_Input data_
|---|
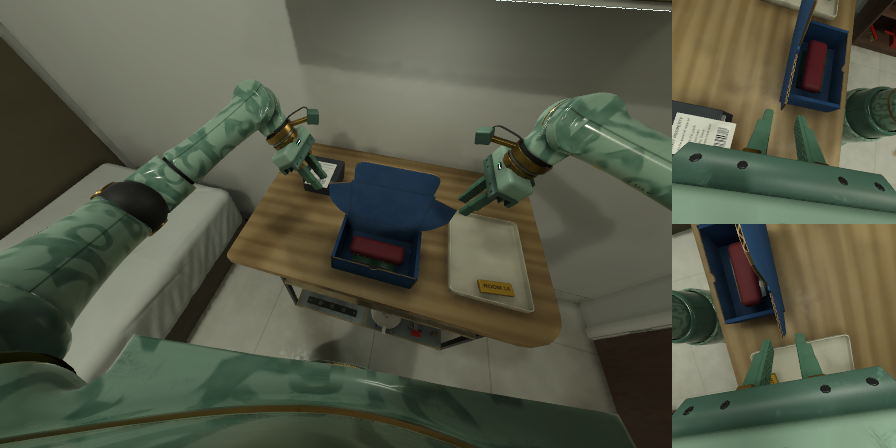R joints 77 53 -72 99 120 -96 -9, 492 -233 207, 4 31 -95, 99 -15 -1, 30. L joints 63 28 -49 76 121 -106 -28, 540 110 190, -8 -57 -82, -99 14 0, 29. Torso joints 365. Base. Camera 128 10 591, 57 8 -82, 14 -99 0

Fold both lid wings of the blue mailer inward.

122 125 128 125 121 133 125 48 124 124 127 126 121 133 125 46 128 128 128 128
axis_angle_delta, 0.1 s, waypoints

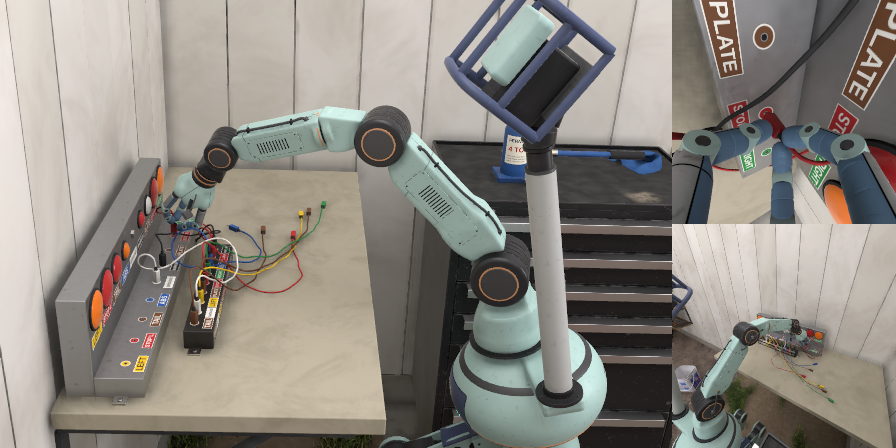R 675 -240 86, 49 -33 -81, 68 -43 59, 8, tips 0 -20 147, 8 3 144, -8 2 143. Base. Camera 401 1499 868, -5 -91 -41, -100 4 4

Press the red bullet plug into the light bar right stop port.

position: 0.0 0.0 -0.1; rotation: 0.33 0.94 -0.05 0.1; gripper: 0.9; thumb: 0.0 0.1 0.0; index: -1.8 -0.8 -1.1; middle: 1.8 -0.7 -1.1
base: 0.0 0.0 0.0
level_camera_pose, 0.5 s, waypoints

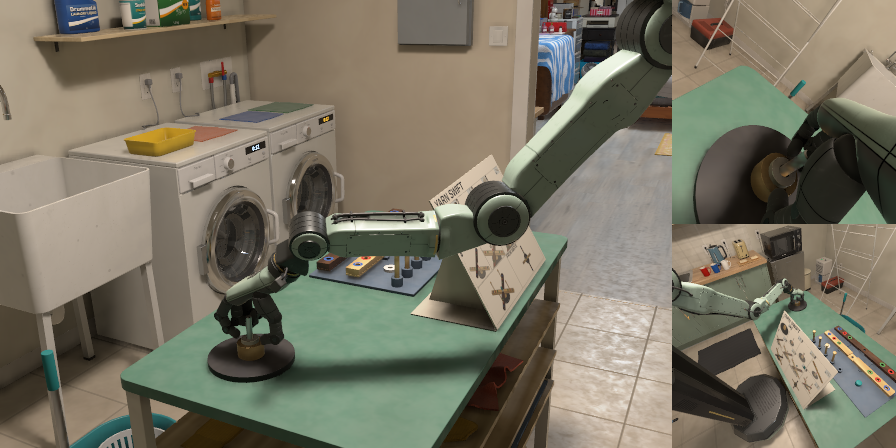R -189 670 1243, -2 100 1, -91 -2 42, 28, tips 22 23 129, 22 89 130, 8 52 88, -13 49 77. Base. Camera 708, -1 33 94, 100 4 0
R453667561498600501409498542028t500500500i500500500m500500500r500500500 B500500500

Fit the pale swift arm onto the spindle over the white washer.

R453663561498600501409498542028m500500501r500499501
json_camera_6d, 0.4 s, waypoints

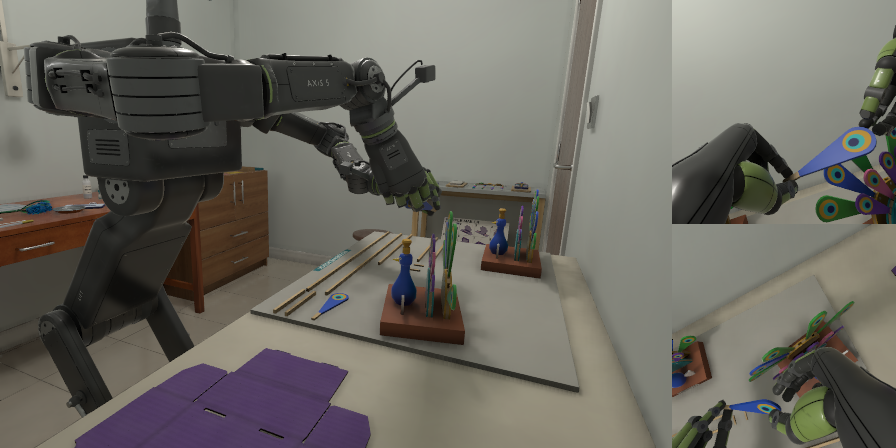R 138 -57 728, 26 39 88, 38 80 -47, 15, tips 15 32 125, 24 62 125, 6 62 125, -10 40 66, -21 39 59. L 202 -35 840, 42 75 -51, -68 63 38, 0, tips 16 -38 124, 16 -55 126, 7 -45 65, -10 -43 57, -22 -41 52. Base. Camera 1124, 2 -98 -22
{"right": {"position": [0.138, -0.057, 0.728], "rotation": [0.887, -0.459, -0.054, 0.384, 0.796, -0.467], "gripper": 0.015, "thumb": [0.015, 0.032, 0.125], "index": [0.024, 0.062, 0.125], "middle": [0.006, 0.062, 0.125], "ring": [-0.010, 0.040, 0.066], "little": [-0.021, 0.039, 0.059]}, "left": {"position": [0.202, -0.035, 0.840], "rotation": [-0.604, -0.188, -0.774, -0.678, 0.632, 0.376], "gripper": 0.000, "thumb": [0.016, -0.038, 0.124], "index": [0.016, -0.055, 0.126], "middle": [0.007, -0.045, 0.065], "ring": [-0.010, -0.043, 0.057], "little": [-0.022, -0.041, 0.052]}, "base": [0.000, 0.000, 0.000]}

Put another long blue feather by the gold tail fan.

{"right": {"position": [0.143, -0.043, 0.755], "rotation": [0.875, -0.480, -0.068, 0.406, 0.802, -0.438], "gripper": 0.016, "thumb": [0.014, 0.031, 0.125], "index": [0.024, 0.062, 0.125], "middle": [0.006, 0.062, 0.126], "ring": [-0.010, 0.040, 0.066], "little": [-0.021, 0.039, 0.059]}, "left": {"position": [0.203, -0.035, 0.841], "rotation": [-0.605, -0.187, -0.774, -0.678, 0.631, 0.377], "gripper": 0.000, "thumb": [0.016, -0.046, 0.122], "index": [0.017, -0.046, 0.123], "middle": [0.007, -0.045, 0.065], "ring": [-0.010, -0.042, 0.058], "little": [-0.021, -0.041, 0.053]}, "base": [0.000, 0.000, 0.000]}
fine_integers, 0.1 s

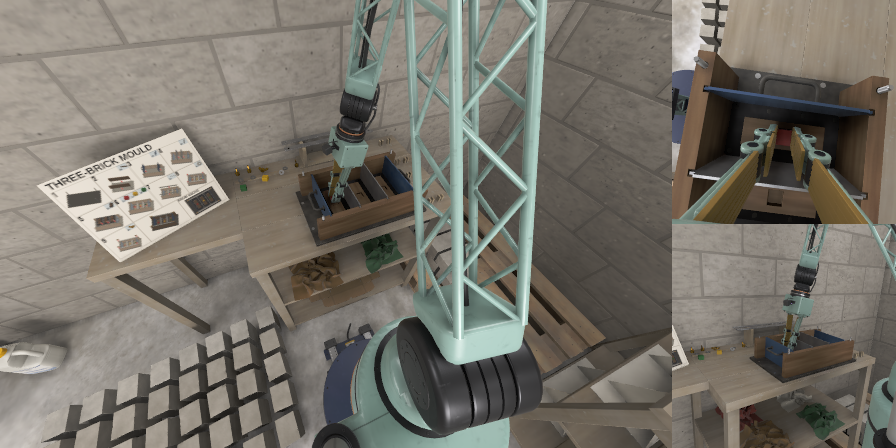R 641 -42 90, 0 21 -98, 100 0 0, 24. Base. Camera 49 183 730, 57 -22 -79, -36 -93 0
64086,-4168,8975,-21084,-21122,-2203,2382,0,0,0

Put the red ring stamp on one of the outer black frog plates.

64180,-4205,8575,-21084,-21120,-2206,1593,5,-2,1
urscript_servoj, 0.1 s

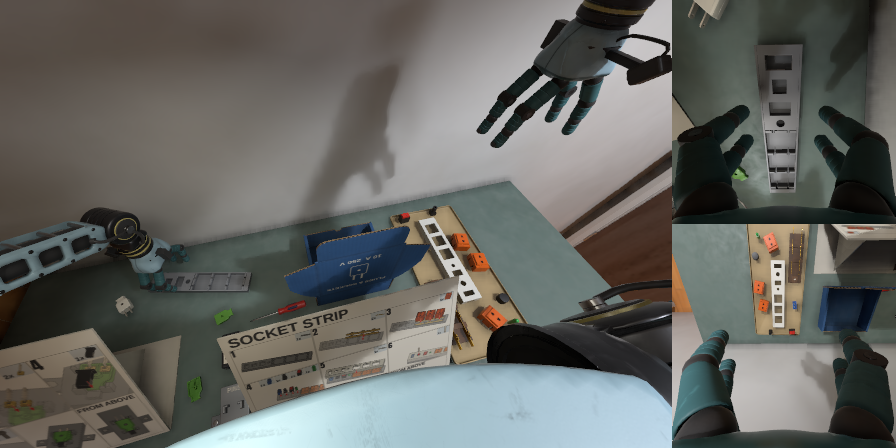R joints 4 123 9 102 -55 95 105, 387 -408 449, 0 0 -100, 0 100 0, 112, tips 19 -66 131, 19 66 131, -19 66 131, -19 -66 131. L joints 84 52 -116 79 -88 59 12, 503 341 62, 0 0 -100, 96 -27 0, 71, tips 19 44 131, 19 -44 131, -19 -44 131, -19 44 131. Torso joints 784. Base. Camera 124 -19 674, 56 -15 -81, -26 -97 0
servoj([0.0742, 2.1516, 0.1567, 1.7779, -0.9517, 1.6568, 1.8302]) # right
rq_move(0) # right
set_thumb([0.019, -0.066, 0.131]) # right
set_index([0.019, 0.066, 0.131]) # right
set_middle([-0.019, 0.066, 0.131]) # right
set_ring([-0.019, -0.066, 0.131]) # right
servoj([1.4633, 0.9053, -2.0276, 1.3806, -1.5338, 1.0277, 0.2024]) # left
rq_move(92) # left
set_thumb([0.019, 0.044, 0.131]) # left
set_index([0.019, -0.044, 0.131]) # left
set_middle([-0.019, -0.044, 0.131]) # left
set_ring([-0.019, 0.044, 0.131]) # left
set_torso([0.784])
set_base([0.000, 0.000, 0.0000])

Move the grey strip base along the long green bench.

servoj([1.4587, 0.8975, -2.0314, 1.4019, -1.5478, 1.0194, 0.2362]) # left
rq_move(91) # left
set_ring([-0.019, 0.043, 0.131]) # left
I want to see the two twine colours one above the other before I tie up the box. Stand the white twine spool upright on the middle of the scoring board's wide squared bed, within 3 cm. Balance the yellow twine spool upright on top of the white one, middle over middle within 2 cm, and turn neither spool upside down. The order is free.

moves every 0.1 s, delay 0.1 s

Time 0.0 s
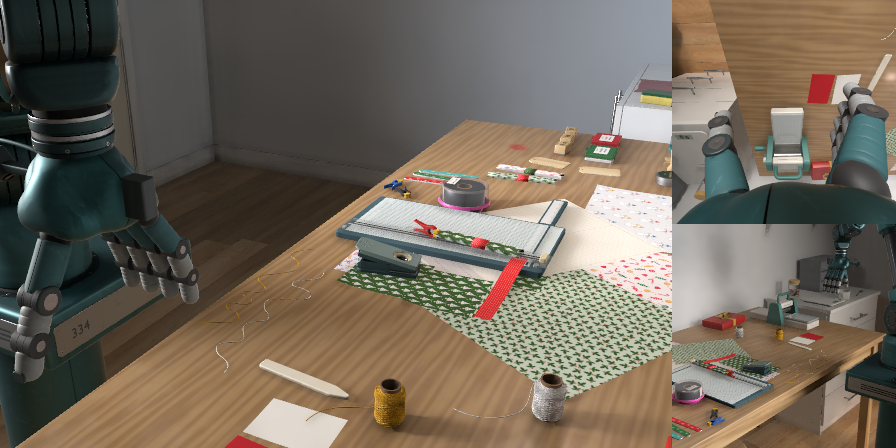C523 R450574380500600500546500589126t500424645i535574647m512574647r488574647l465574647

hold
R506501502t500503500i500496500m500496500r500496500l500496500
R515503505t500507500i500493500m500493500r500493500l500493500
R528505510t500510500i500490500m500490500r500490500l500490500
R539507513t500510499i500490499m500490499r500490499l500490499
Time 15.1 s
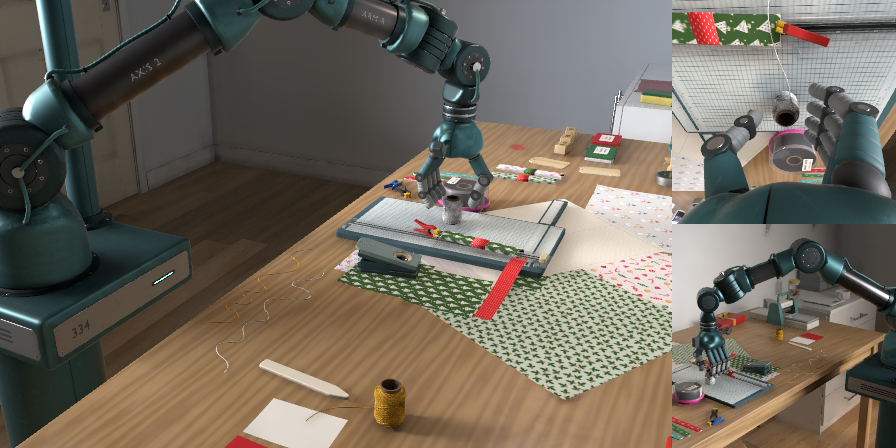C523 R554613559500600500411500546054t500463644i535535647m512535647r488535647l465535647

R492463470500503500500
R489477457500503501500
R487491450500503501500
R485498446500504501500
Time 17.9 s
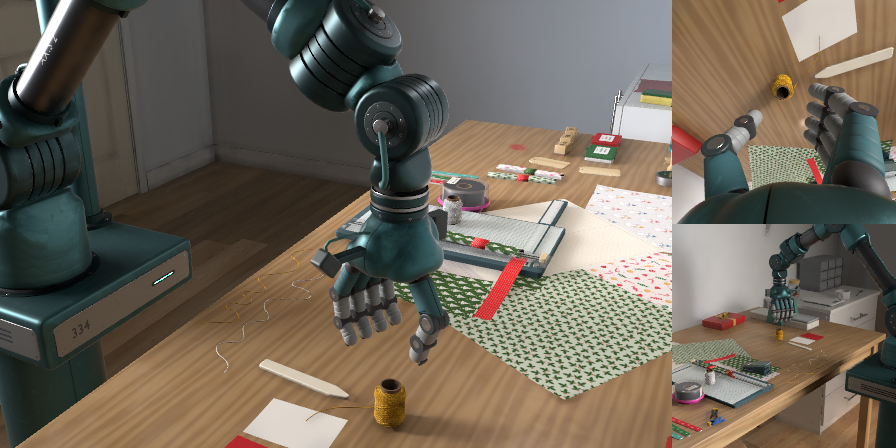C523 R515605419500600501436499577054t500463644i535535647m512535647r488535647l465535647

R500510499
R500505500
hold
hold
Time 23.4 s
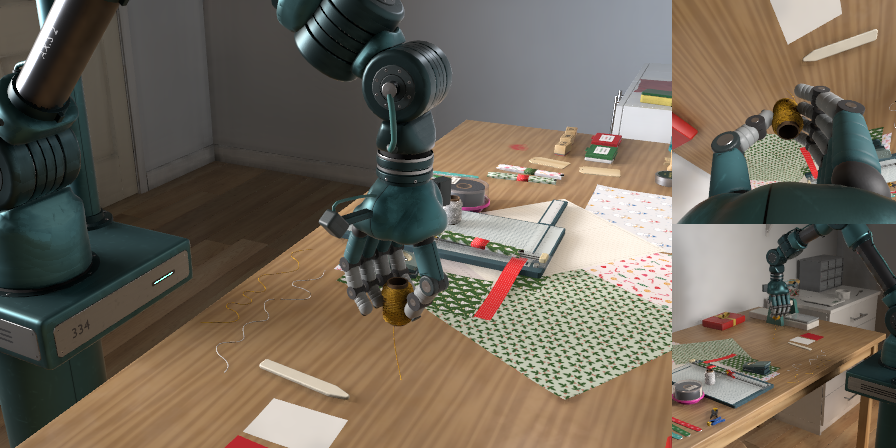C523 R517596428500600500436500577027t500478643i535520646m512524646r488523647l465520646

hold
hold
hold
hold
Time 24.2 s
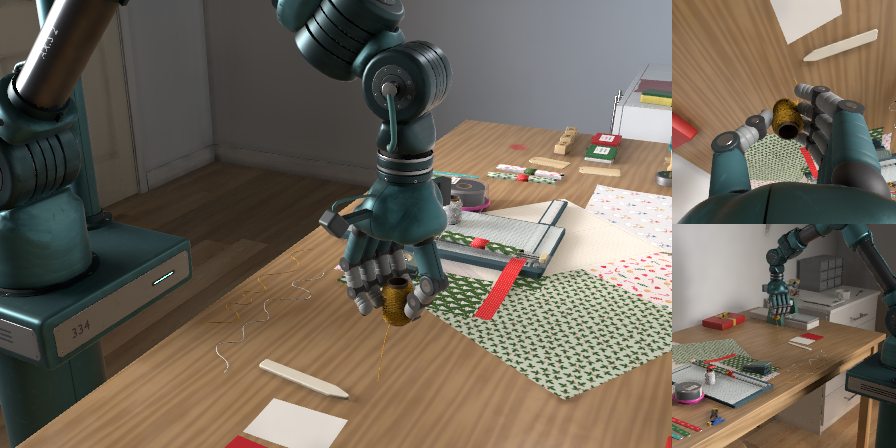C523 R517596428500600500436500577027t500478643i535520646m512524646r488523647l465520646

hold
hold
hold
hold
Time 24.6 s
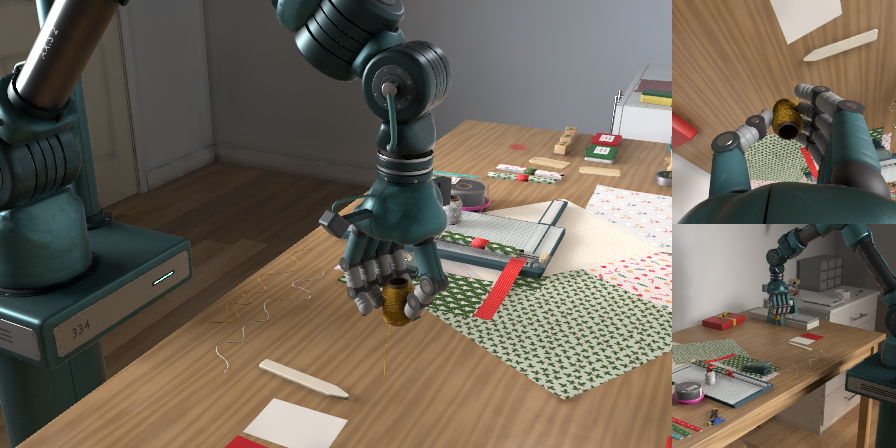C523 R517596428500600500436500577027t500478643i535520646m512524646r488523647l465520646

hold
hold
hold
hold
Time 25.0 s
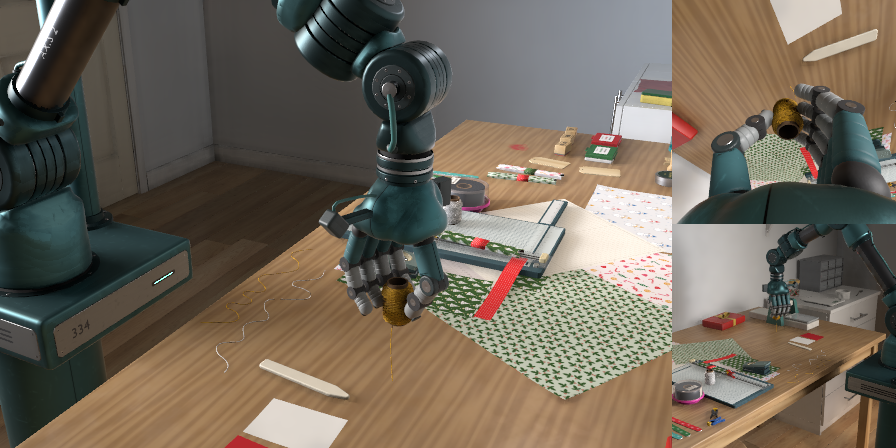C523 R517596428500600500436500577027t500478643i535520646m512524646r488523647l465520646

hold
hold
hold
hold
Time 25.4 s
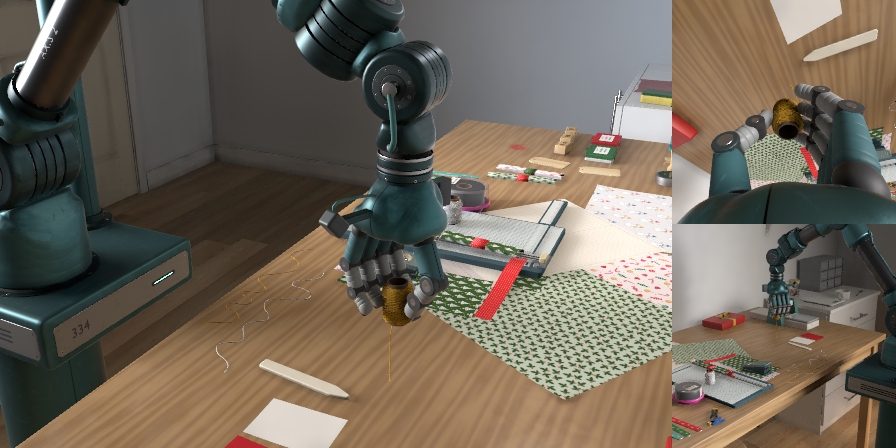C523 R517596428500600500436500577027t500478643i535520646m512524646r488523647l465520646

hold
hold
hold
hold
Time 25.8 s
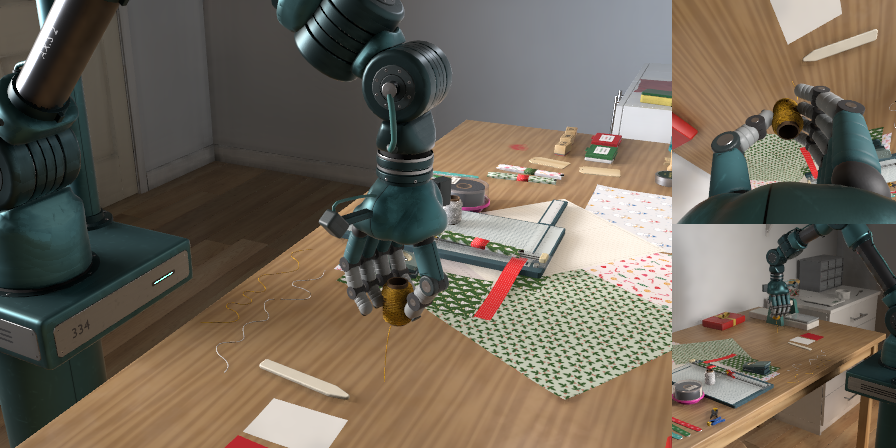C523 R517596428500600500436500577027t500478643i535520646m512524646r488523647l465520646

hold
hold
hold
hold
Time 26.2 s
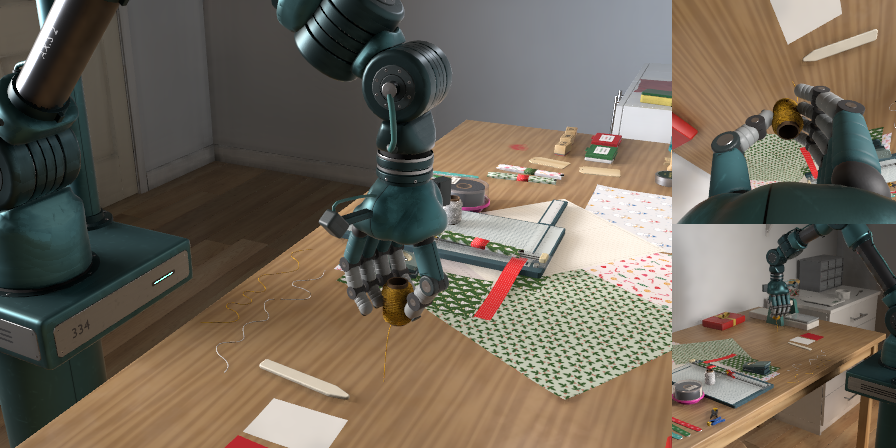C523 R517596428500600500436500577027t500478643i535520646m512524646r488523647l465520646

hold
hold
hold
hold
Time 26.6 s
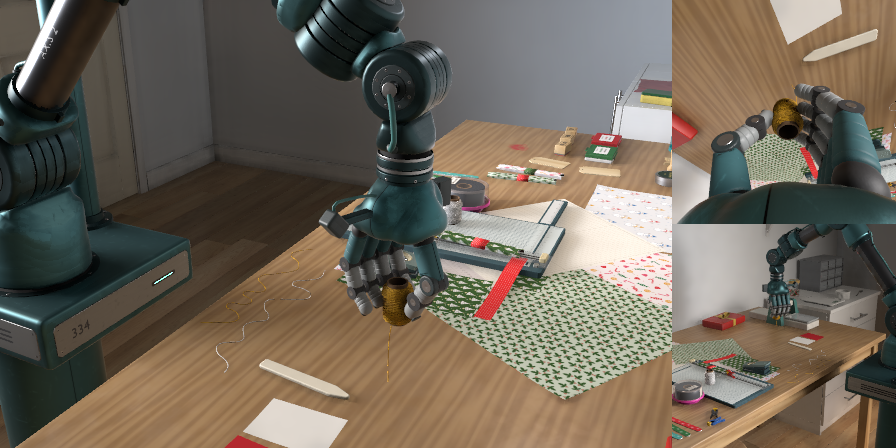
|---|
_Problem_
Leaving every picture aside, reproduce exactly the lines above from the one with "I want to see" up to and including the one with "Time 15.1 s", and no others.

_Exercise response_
I want to see the two twine colours one above the other before I tie up the box. Stand the white twine spool upright on the middle of the scoring board's wide squared bed, within 3 cm. Balance the yellow twine spool upright on top of the white one, middle over middle within 2 cm, and turn neither spool upside down. The order is free.

moves every 0.1 s, delay 0.1 s

Time 0.0 s
C523 R450574380500600500546500589126t500424645i535574647m512574647r488574647l465574647

hold
R506501502t500503500i500496500m500496500r500496500l500496500
R515503505t500507500i500493500m500493500r500493500l500493500
R528505510t500510500i500490500m500490500r500490500l500490500
R539507513t500510499i500490499m500490499r500490499l500490499
Time 15.1 s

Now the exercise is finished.